Author

Steve Prissel

Date Approved

2016

Degree Type

Open Access Dissertation

Degree Name

Doctor of Philosophy (PhD)

Department

Leadership and Counseling

Committee Member

Ronald Williamson

Committee Member

Theresa Saunders

Committee Member

Jaclynn Tracy

Committee Member

David Winters

Abstract

The purpose of this study was to examine whether a relationship exists between the Northwest Evaluation Association (NWEA) scores of school of choice students and resident students. Background factors were also considered in the study, with focus on grade, gender, race, and special education and socioeconomic status of the students. The study included 5,975 students from 14 school districts in one Michigan intermediate school district (ISD). The NWEA computer-adaptive test assessed achievement/progress in math and reading in grades 3–8. This study used pre and post assessments, once in the fall and once in the spring, to assess the level of achievement growth. Students in this study completed the math and reading portions of the NWEA during the 2014–15 school year. A quantitative, correlational design was used in this study to show the relationship, if any, between NWEA math and reading scores of school of choice (SOC) and resident students.
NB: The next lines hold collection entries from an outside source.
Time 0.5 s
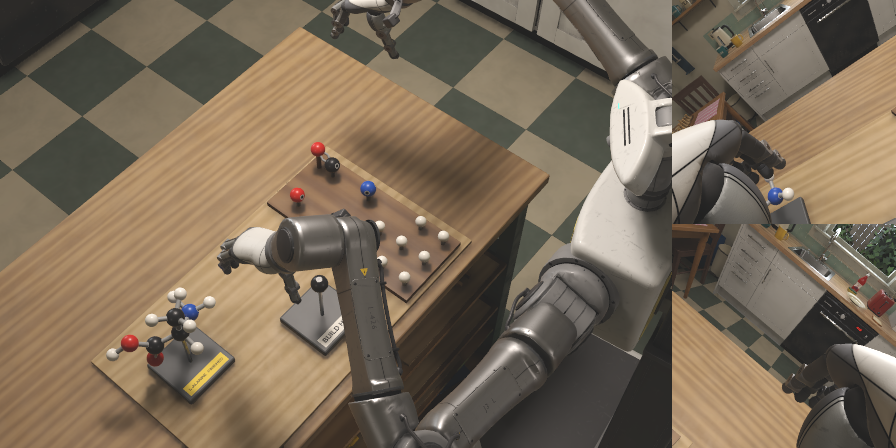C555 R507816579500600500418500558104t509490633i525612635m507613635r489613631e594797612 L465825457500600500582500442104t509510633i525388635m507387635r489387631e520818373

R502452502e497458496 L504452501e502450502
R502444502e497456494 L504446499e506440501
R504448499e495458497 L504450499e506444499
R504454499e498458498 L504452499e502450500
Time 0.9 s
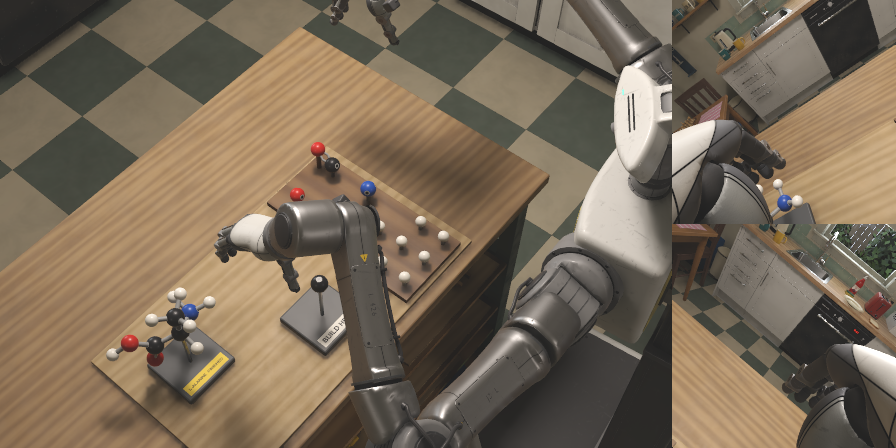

What was the relationship between students’ residency status and math and reading achievement as measured by NWEA? and What was the relationship between students’ residency status and math and reading achievement as measured by NWEA after controlling for background factors? These guiding questions and this research are important because of growing nationwide concerns by parents, policy-makers, and school leaders about the educational value of school choice and the competition for per-pupil funding based the school district’s ability to attract and retain out-of-district students. Maintaining high achievement scores is critical. This study concluded that the grade level of the student was impactful to achievement scores, but the SOC status was not.